The authority to waive the rules that have hobbled PSLF could not be clearer. The 2003 HEROES Act permits the Education Secretary to waive or modify any statutory or regulatory provision so that recipients of student loans affected by a national disaster are not placed in a worse financial position because they are serving in the military, residing in a disaster area, or have suffered direct economic hardship due to a national emergency. Any PSLF-eligible public servant whose federal loans are not discharged by definition suffers direct economic hardship, and as a result of regulatory provisions. This PSLF heroes’ jubilee would be a one-time, limited emergency response, taken during the emergency, and designed to ameliorate the emergency, exactly as contemplated by the HEROES Act.
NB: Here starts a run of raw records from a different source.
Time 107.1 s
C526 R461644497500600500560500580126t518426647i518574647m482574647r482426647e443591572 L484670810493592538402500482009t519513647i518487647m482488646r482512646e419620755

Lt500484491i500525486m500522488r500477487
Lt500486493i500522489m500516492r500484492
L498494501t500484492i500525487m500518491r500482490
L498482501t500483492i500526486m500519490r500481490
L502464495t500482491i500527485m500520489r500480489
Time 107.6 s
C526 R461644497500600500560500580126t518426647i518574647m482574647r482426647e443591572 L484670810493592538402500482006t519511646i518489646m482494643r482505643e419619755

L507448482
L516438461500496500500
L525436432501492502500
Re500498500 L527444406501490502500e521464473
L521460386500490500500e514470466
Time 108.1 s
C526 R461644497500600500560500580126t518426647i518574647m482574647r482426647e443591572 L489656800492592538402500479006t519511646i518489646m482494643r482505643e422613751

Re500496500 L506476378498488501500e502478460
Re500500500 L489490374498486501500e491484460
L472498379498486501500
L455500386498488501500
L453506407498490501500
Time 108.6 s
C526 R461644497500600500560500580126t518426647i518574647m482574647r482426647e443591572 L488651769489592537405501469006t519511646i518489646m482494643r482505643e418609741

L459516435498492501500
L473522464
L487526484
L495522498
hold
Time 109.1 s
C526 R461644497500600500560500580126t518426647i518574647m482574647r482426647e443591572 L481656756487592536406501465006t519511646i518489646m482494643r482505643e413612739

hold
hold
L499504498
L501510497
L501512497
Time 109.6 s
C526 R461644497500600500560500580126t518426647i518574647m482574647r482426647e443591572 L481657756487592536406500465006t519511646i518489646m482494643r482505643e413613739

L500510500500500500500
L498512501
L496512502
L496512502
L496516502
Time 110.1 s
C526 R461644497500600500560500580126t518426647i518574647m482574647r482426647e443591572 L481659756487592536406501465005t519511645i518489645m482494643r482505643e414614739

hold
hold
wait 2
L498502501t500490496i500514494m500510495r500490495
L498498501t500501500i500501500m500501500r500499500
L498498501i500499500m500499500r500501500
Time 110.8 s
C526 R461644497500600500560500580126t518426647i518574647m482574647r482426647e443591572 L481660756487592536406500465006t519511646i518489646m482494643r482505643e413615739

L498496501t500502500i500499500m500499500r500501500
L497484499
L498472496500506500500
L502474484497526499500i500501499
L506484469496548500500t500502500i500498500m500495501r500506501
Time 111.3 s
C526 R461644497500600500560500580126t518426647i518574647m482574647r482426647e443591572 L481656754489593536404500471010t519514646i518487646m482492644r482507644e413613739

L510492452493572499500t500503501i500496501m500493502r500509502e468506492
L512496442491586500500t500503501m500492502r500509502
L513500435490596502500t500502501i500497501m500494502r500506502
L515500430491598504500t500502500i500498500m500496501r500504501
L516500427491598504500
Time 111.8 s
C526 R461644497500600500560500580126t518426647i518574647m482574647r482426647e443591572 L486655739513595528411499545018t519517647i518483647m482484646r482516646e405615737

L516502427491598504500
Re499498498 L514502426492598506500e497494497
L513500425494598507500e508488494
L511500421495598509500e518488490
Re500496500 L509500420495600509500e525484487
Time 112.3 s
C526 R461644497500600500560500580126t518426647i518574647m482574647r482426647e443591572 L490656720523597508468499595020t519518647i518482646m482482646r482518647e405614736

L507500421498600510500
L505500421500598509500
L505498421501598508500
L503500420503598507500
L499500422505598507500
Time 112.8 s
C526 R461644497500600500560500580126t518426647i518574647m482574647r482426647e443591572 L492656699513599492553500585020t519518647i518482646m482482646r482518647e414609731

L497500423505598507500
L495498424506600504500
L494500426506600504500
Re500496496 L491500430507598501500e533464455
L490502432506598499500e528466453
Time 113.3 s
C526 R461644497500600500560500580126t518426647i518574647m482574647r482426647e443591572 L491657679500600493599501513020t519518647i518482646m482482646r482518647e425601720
There can be no question that the pandemic emergency, and the PSLF fiasco, are creating massive financial hardship for public servants, and impeding their ability to provide vital health care, education, and public safety. Using the HEROES Act emergency authority, the previous Education Secretary suspended payments on all federal student loans. That “payment pause” will expire, unless extended, on October 1, 2021. The Education Department will then face a potential catastrophe when it attempts to restart student loan repayment for millions of borrowers. Unless the Department acts to cancel as many of these pandemic-affected loans as existing law permits, PSLF borrowers will undoubtedly suffer needless hardship, damaged credit, unnecessary payments, and the continuing stress of navigating a Kafkaesque application process. While it could already have been accelerating PSLF discharge approvals, the Department has not done so to date.

This streamlined PSLF jubilee under the HEROES Act can also serve as a model for permanent changes in the Department’s regulations, forms, and contracts. But rulemaking, form redesign, and contract writing all take time, and the time to act is now.